Nothing technical about inflation pain
Today’s monthly Consumer Price Index (CPI) data has shown the impact of inflation on everyday Australians is real and it is acute.
The headline inflation rate of 5.2% remains well above the Reserve Bank of Australia’s target band of 2-3%. Soaring prices of electricity, gas, insurance, rent and automotive fuel mean what Australians are feeling is far worse than the headline figure suggests.
Excluding volatile items, CPI also remains well above the headline rate at 5.5% with annual trimmed mean inflation at 5.6%.
Shadow Treasurer Angus Taylor said household budgets are being squeezed at every possible angle under Labor.
“Soaring energy bills, rising grocery prices, sky high mortgages and rents and now escalating fuel prices.

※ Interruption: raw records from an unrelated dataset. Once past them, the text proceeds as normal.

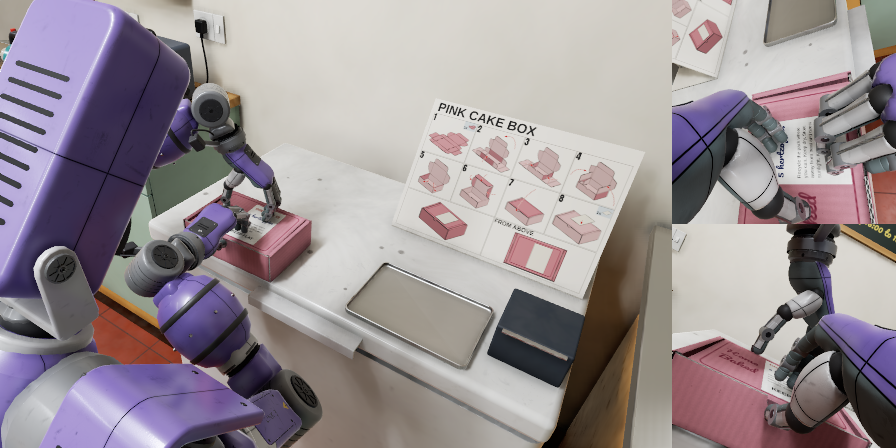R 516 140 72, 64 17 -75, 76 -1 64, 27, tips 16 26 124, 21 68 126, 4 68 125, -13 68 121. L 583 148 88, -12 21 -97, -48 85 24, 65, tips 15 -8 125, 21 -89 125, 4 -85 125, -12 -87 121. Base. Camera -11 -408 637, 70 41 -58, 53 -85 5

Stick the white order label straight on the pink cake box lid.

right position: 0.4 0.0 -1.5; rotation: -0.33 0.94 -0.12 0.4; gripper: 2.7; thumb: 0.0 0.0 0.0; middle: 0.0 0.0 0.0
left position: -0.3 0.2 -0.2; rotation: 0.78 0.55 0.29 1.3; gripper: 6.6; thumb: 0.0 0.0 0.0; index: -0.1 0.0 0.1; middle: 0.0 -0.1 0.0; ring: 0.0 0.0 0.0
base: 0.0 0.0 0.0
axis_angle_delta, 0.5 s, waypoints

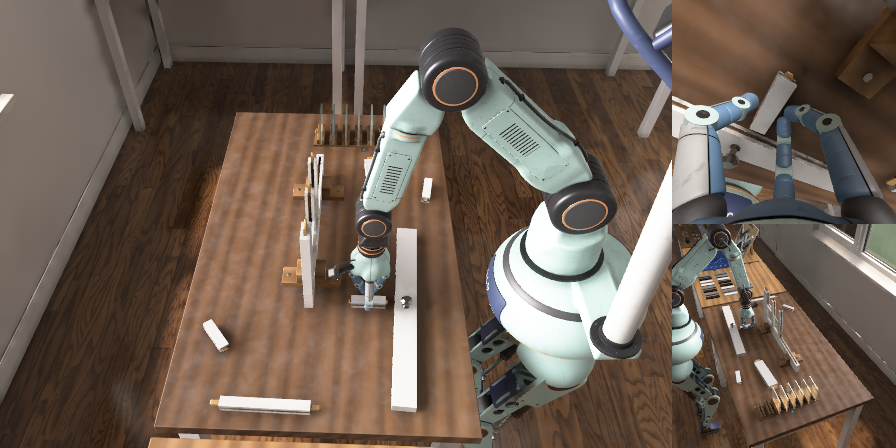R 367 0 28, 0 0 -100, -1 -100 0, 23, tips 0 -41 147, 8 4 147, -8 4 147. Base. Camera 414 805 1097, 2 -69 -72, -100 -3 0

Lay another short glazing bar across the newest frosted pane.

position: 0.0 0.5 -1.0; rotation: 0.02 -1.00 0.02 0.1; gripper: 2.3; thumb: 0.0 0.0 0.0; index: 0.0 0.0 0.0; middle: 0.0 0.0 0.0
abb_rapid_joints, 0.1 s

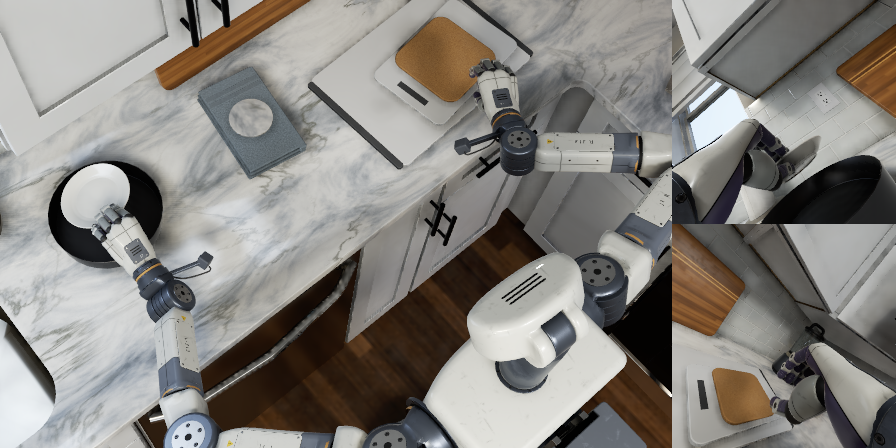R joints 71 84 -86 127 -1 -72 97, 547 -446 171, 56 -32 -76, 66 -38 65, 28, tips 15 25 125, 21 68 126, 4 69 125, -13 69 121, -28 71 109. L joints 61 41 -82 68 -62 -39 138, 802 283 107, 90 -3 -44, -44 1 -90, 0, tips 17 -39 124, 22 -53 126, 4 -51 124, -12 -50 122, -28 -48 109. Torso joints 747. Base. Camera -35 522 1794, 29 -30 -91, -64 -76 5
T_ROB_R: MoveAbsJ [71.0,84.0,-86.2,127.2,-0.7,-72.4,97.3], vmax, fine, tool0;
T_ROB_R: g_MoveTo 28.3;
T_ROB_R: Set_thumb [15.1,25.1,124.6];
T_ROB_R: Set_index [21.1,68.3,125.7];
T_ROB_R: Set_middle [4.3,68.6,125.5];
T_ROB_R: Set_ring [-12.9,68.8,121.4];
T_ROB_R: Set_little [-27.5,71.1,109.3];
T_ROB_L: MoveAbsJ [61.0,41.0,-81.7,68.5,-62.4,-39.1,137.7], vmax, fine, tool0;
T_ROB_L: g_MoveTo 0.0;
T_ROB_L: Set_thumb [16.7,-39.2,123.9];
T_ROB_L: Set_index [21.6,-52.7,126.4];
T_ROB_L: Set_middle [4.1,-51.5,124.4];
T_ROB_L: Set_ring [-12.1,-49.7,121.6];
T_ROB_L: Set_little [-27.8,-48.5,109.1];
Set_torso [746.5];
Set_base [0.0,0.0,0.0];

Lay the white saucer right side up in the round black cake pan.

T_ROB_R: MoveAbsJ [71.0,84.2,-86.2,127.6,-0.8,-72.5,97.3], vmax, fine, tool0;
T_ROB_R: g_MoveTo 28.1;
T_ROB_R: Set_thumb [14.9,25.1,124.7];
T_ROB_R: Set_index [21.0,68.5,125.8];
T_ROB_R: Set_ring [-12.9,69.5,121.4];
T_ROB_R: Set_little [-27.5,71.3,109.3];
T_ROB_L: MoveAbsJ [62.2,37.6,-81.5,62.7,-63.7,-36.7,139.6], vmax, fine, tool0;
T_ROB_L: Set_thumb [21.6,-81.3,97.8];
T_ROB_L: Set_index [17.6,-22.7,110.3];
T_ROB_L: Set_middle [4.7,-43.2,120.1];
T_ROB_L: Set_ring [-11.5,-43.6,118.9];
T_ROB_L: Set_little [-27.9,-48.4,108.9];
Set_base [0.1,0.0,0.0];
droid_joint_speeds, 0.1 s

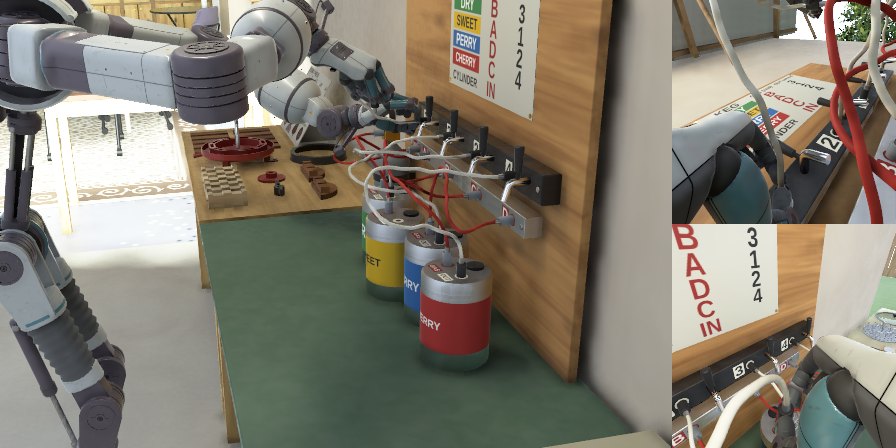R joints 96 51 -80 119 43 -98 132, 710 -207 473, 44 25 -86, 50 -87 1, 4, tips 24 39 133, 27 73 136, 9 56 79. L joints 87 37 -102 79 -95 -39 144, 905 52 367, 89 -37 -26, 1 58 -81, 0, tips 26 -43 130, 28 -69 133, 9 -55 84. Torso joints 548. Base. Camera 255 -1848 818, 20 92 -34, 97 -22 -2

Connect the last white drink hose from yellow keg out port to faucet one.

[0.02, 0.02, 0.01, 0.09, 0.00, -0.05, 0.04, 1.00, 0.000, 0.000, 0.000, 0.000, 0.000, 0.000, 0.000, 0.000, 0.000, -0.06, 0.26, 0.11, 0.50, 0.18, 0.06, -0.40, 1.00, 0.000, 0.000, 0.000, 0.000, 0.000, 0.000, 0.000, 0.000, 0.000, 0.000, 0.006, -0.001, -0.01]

How much more can Australians cop?” Mr Taylor said.
“Despite promising day after day to bring the cost of living down before the election, Labor has made a bad situation worse.
“The Coalition has been calling on the government for over a year to rein in its spending to take pressure off prices but Deutsche Bank analysis this week has shown Labor governments around the country increasing spending by 2% of GDP.
“Families are paying a hefty price for Labor’s failure to take inflation seriously.
“Energy companies told the Cost of Living Committee there’s been a dramatic increase in the number of Australians struggling to pay their energy bills with more people now accessing hardship programs than during the COVID pandemic.
“Despite the real pain families are feeling, the Treasurer started the week claiming balancing growth with keeping inflation low was a ‘narrow’ and ‘technical’ objective.
“This is a government missing in action on the fight against inflation and is distracted by its Canberra Voice and repaying favours to its biggest donors – the unions.
“Labor must treat inflation as priority one, two and three. Unfortunately that’s not what we’re seeing and it’s hardworking Australians paying the price.”